*Posted on 2019-05-21.*

These early Project Euler problems are fairly basic in terms of both the programming and math skills required, but you can still learn interesting things from working on them. I used the opportunity to teach myself a little about Kotlin, and to learn a little math in the pursuit of optimized solutions.

Table of Contents:

- Solution 1: Brute Force
- Solution 2: Only use every third element
- Solution 3: Faster element skipping
- Solution 4: Only generate even elements
- Solution 5: Approximate using the Golden Ratio
- Solution 6: Only use the last two elements
- Solution 7: Closed-form expression

The problem statement from https://projecteuler.net/problem=2:

Each new term in the Fibonacci sequence is generated by adding the previous two terms. By starting with 1 and 2, the first 10 terms will be:

1, 2, 3, 5, 8, 13, 21, 34, 55, 89, …

By considering the terms in the Fibonacci sequence whose values do not exceed four million, find the sum of the even-valued terms.

A straightforward approach is:

- Use variables to remember the two most recent numbers in the Fibonacci sequence, and a variable to record the current sum.
- In a loop:
- Check if the current number in the sequence is an even number. If it is, add it to the sum.
- Calculate the next number in the sequence, and update the variables containing the most recent numbers accordingly.
- Continue until you reach a number greater than four million.

Here’s the code:

fun main() { var prev = 1 var cur = 2 var sum = 0 while (cur <= 4000000) { if (cur % 2 == 0) { sum += cur } val next = cur + prev prev = cur cur = next } println(sum) }

Consider the first ten elements of the Fibonacci sequence:

0, 1, 1, 2, 3, 5, 8, 13, 21, 34

Notice that (if you ignore 0) every 3rd element is even, and the rest are odd.
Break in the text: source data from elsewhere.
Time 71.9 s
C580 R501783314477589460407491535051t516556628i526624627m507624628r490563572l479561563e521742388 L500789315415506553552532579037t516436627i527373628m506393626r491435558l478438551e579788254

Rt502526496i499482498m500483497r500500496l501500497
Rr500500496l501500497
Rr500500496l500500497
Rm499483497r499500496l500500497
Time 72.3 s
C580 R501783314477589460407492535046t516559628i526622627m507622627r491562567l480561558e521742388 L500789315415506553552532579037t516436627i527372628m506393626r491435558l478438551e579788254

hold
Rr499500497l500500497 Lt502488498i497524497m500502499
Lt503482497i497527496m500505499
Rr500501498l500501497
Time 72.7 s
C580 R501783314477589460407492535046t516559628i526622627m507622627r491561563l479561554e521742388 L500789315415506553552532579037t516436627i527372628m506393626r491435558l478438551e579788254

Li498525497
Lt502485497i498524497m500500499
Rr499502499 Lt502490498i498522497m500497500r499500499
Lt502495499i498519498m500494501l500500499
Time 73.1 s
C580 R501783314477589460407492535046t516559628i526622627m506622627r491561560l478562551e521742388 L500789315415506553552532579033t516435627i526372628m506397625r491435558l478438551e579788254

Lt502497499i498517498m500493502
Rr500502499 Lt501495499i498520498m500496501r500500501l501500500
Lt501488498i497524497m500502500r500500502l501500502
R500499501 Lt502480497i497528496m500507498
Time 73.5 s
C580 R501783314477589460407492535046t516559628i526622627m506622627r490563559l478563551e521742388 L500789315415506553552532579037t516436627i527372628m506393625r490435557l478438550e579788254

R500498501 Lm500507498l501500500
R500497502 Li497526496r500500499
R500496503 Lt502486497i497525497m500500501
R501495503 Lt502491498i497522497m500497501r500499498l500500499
This pattern will hold for the whole sequence.

This is a consequence of the following facts:

- The sum of two odd numbers is always an even number. (1 + 1 = 2, 3 + 5 = 8, …)
- The sum of an even number and an odd number is always an odd number. (1 + 2 = 3, 2 + 3 = 5, …)
- Each element in the Fibonacci sequence is the sum of the two previous elements.

So, to have an even number in the sequence, it must be preceded by two odd numbers. And two odd numbers will always be followed by an even number.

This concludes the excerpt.